Japan’s defence export liberalisation: neoliberal militarisation and the erosion of pacifist constitutional norms in global arms governance
Original framing: “Japan opens door to global arms market with overhaul of defence export rules - Reuters” — Reuters (via Google News)
The original framing omits Japan’s post-WWII pacifist constitution (Article 9), the historical trauma of Hiroshima/Nagasaki, indigenous Ainu perspectives on militarisation, and the Global South’s resistance to arms export liberalisation as neo-colonial violence. It also ignores the role of US pressure via the 2015 ‘reinterpretation’ of Article 9, the corporate capture of defence policy by zaibatsu-linked firms, and the lack of debate on Japan’s complicity in fueling conflicts in Southeast Asia and the Middle East through arms sales.
Medium structural omission detected in mainstream coverage.

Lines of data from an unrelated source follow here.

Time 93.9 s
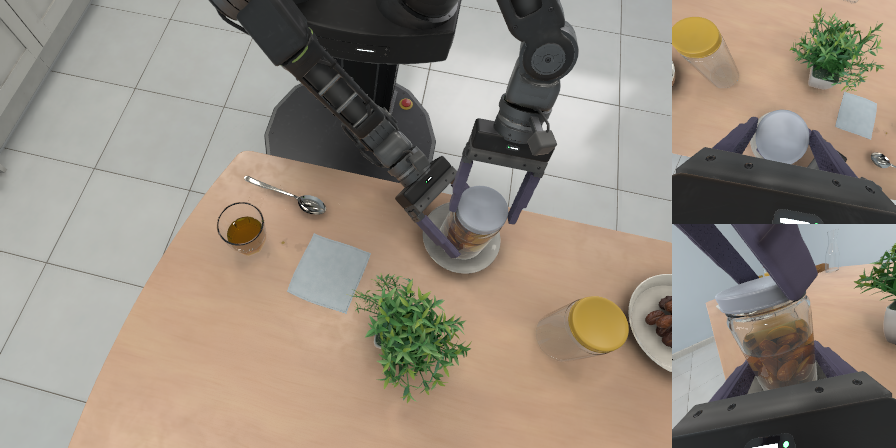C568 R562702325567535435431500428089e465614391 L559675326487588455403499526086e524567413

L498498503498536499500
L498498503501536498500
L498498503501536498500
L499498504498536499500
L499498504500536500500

The narrative is produced by Reuters, a Western-centric wire service with deep ties to financial and military-industrial elites, framing the story through a neoliberal lens that equates deregulation with progress. The framing serves corporate arms manufacturers (e.g., Mitsubishi Heavy Industries, Kawasaki Heavy Industries) and US-led security alliances seeking to integrate Japan into a global arms supply chain. It obscures the role of Japanese pacifist movements, constitutional scholars, and Global South critiques of arms proliferation as a driver of inequality and conflict.
Japan’s post-WWII pacifism was a direct response to the devastation of Hiroshima and Nagasaki, enshrined in Article 9 of its 1947 constitution. The 2015 ‘reinterpretation’ of Article 9 by Abe Shinzō’s government marked the first step toward normalising collective self-defence, setting the stage for export liberalisation. Historical parallels include Germany’s post-WWII rearmament under US pressure and South Korea’s arms industry growth during the Cold War, both of which fueled regional arms races. The Meiji era’s militarisation (1868–1912) offers a cautionary tale of how rapid defence industrialisation can destabilise East Asia.
Japan’s defence export liberalisation is not an isolated economic reform but the culmination of a decades-long erosion of pacifist norms, driven by US pressure, corporate lobbying, and the global securitisation of development.